20-04-2018 - Henrique Pratas

Dando sequência ao mote do colaborador do “Noticias de Almeirim”, José Janeiro, acho que os Bancos Portugueses são uma espécie de máfia à portuguesa ou de sociedades secretas, tal e qual como Mário Soares afirmava que o Partido Socialista era o partido que defendia o socialismo à portuguesa. À portuguesa só conheço o cozido, mas lendo e pensando no que ele escreveu e dos poucos nomes que apontou, porque muitos mais existem e ficaram por apontar e seria fastidiosos para todos os vós vejo e constato que para os Bancos tem que existir dinheiro, pode não haver dinheiro para aumentar os funcionários da administração pública que custariam ao Orçamento de Estado cerca de 300 milhões de euros, fazendo um incremento salarial igual ao da inflação que este Governo proclama de ser 1,4%, este seria o custo para todos nós se aumentássemos os funcionários do Estado, mas para injetar dinheiro na Caixa Geral de Depósitos e no Novo Banco, o Estado que somos todos nós, vai despender uma valor superior em 28 vezes o que referi ou seja a módica quantia de 8.400.000.00,00 €.

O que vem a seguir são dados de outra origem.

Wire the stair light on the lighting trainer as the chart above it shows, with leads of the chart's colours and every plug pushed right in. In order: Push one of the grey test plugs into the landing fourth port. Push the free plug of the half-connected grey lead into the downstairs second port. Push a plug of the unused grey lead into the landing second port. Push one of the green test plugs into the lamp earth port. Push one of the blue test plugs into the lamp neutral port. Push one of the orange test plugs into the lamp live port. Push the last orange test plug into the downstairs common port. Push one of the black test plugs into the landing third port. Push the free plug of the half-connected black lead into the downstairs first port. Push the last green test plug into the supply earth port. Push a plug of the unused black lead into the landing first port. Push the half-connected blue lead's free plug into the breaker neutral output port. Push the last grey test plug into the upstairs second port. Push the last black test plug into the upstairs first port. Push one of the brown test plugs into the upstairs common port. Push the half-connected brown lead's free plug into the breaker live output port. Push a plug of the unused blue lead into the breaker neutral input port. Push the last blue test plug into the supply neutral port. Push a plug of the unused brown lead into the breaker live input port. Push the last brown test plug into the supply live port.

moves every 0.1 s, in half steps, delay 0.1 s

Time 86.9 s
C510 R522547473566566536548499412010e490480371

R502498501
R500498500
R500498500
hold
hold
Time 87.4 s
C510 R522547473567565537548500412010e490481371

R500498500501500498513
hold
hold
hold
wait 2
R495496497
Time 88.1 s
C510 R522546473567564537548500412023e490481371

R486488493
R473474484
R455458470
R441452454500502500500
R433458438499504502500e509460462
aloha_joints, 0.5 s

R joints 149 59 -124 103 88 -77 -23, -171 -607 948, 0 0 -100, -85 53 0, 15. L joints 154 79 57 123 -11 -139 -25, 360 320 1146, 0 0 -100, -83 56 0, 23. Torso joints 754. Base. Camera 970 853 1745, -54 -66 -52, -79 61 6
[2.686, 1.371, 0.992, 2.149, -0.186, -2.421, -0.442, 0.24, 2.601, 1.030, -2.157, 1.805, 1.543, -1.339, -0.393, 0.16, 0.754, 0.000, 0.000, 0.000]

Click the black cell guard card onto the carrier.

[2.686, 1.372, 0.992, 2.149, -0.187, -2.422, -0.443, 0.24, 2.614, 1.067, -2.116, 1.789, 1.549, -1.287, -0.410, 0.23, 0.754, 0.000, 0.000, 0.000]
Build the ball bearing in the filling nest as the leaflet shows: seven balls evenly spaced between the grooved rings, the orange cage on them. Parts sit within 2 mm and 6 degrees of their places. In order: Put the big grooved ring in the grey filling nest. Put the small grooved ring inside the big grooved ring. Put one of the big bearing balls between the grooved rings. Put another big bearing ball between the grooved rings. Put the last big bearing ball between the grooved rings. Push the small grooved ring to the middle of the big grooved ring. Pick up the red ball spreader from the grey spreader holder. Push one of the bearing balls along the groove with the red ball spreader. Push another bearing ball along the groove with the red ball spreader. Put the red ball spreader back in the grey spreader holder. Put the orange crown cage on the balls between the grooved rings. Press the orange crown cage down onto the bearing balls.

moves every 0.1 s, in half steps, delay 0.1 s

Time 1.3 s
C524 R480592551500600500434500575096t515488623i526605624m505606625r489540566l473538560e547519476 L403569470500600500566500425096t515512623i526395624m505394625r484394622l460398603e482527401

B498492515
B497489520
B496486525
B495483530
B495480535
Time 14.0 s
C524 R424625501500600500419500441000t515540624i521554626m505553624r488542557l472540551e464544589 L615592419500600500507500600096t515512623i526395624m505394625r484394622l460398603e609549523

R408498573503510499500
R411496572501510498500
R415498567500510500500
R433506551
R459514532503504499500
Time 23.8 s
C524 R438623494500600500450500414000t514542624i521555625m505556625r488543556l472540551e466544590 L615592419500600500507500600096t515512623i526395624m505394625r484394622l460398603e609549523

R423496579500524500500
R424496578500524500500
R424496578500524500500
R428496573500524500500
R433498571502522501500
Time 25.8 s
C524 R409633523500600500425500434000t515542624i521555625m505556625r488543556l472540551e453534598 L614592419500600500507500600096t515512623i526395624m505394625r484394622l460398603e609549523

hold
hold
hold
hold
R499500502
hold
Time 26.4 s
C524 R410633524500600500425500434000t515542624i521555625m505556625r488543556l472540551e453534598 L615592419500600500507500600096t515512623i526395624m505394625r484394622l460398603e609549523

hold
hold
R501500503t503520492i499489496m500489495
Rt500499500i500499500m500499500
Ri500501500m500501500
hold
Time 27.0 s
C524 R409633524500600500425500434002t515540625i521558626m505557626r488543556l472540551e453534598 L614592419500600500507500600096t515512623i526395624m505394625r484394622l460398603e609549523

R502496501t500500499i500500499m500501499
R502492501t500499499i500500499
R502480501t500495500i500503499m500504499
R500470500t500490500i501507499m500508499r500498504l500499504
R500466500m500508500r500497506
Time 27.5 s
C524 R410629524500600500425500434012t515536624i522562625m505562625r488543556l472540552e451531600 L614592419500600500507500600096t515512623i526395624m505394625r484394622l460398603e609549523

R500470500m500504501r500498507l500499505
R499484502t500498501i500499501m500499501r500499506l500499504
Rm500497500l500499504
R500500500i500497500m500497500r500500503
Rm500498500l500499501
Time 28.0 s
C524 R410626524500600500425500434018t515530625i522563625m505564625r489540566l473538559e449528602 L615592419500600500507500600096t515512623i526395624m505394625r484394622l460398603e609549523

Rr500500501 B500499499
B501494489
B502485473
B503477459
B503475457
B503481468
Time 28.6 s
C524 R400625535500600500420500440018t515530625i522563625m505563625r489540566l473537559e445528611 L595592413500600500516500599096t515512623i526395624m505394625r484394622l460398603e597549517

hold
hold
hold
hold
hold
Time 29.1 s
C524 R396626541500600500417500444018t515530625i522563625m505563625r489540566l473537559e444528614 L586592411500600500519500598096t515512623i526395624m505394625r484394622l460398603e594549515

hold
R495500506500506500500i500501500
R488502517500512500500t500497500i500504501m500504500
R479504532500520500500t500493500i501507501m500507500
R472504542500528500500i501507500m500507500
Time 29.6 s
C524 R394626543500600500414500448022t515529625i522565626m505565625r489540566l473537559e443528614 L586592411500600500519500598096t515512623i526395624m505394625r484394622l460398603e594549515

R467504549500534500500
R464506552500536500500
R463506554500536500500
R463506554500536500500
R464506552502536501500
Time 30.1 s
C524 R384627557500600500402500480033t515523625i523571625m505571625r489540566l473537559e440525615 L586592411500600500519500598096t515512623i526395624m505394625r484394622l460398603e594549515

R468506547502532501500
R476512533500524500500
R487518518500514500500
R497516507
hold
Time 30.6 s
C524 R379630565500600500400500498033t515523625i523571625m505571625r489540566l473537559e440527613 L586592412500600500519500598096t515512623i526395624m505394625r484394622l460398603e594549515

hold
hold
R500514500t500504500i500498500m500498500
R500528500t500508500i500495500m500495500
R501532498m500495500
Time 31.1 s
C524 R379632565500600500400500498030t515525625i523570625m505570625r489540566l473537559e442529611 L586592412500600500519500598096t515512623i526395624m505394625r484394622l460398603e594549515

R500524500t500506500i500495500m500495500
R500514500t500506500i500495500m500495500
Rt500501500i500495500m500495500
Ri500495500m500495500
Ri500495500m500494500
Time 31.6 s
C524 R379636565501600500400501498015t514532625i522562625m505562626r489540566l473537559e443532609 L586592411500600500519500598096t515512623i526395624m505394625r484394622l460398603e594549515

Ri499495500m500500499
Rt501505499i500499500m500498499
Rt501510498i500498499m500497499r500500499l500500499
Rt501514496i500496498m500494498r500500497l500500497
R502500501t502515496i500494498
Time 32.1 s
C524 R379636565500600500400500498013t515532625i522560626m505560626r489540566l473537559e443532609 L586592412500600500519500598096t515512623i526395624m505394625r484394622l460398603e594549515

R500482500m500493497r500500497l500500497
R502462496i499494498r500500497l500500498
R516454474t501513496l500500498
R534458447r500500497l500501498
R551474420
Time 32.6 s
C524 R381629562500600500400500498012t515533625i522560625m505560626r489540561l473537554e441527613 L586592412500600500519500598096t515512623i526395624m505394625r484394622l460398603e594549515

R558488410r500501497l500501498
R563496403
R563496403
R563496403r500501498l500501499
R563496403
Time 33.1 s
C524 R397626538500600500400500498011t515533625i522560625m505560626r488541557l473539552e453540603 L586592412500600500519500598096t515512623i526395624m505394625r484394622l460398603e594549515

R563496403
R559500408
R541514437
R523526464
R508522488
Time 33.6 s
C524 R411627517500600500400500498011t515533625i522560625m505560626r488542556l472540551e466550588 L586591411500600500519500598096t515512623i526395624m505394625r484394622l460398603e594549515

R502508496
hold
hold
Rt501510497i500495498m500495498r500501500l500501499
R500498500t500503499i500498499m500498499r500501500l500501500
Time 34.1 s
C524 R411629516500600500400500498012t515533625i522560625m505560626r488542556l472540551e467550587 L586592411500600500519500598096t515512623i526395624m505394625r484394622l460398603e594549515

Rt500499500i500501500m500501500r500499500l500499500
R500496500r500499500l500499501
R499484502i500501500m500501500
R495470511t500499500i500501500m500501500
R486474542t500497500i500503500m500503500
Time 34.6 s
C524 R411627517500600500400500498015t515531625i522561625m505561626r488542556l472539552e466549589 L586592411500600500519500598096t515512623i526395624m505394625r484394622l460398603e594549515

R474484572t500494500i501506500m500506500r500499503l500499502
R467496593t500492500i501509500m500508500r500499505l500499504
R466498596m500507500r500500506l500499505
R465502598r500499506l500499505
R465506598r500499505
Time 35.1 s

Tenho muita dificuldade em entender estas opções e fico cada vez mais com a certeza que somos nós cidadãos comuns, trabalhadores e contribuintes deste País, que andamos a tapar os buracos criados pelas más práticas de gestão no setor bancário. Mais acresce a isto tudo que o Novo Banco já afirmou que iria encerrar 73 agências e despedir mais de 400 trabalhadores. Tudo isto me soa muito mal aos ouvidos, então contrataram um gestor de alto gabarito e o resultado do seu trabalho é este, tanto quanto sei o Novo Banco é um banco privado porque é que não vão confiscar os ativos dos acionistas que praticaram as habilidades que praticaram para que o desfecho do Banco fosse este, porque é que somos nós contribuintes que temos que suportar estes prejuízos com injeções de capital para que os donos disto tudo possa continuar a brincar com isto tudo. Porque é que sendo o Novo Banco, privado não se deixa ir à falência, como acontece em muitas empresas que entram por práticas de má gestão? Porque provavelmente há muita gente que andou a comer dentro da mesma “gamela” e os interesses instalados são muitos. O que é que fazem aos devedores de fortunas imensas que passeiam na nossa sociedade e que são sobejamente conhecidos de todos nós, passeiam-se por este País e pelas nas nossas ruas, como se não tivessem feito nada, pudera têm sociedade de advogados a defendê-los e a protelar julgamentos, com o intuito de os processos judiciais prescreverem, porque é que não lhes penhoram os ativos que sabem de fonte fidedigna que são deles, independentemente de estarem em seu nome ou não ou fora do território nacional, não podem, não querem ou não lhes dá jeito, tudo isto tem contornos “mafiosos”, onde impera o secretismo e o “entendimento” tácito entre todas as entidades bancárias, construírem mais um feudo, deixaram de ser um prestador de serviços para passarem a ser setores de atividade económica “paralela” e com regras de funcionamento nada transparentes. A mesma coisa se aplica à Caixa Geral de Depósitos, que apesar de ser um Banco público, praticaram-se atos de gestão completamente desastrosos por comissários políticos que lá foram colocados pelos diferentes partidos políticos do arco da governação, tanto do PPD/PSD, CDS e do PS, que nunca sabemos de que lá é que está ou sabemos estão do lado dos interesses deles.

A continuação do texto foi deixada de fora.